In the 1970s, Gus Pappelis was a science major attending SIU on an athletic scholarship to play the piano for the gymnastics team.
With his father Aristotel a professor in the SIU Department of Botany, Pappelis's interest in science ran deep. While doing graduate work in gerontology at SIU, Pappelis had published 17 manuscripts, including "Nuclear Dry Mass and Area of Human Buccal Mucosa Cells."
But he had a gift for music as well.
"I always had mixed emotions," he said of his twin interests.
Music won out, and Pappelis has made a successful career for himself on the West Coast as a jazz pianist and composer of shows, particularly for the Disney company.
Pappelis will return for a performance before the home folks at 8 p.m. Saturday at Shryock Auditorium on the SIU campus.
A native of Carbondale, Pappelis was well known in his hometown for playing piano for theatrical productions and various bands, including the Jazz Fusion Band.
Pappelis also played the piano for the Saluki gymnastics team. Traveling to Russia when he was 20 as the pianist for the U.S. Women's Gymnastics Team was a significant event in his life."
"It made me think about music in more than just hobby terms," he said in a phone interview from his home near Portland, Ore.
While he was still living in Carbondale, the Pappelis' Jazz Fusion Band won first place at the Chicagofest. He also won awards as outstanding composer/arranger and outstanding jazz pianist at the Wichita Jazz Festival and the Elmhurst Jazz Festival.
Joining Pappelis on stage Saturday will be members of the former Jazz Fusion Band: guitarist John Wallerich, bassist Jim Wall and drummer John Zurek. Wallerich is coming from Southern California and Zurek from Colorado. Only Wall still lives in Carbondale.
The event is a benefit for Carbondale Community Arts.

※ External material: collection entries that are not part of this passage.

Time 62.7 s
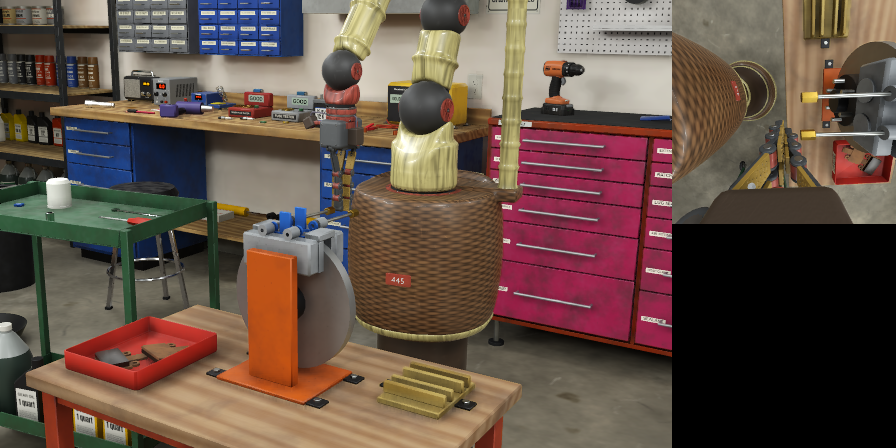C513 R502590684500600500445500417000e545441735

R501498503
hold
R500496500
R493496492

After leaving Carbondale in 1984 to pursue a music career in Los Angeles, Pappelis initially made a living by playing Cole Porter tunes at Beverly Hills cocktail parties. That led to work playing a piano player on some TV shows. "They just wanted someone who looking like they played piano," he said.
Those shows eventually led to work composing production numbers for the Disney company and others in the entertainment industry. The long-running "Golden Horseshoe Jamboree" at Disneyland and Disneyworld was Pappelis' creation.
Silver Dollar City's "Town Square Sing-Along" and Branson's "Showboat Branson Belle" shows are his.
Moving to Los Angeles and pursuing a music career was not an easy decision, Pappelis says. "Music is not an easy way to go."
He says he's been lucky in many ways. "But I've also experience the business's ups and downs, times when I was really busy and times when I was looking at the phone and wondering if there was any work around."
A year ago, Pappelis and his family moved to a small town near Portland, Ore., where his wife went to school and is now a special education teacher. "I always said I can write music anywhere," he explained.
His focus has shifted from performing to writing, and the landscape reminds him of Southern Illinois.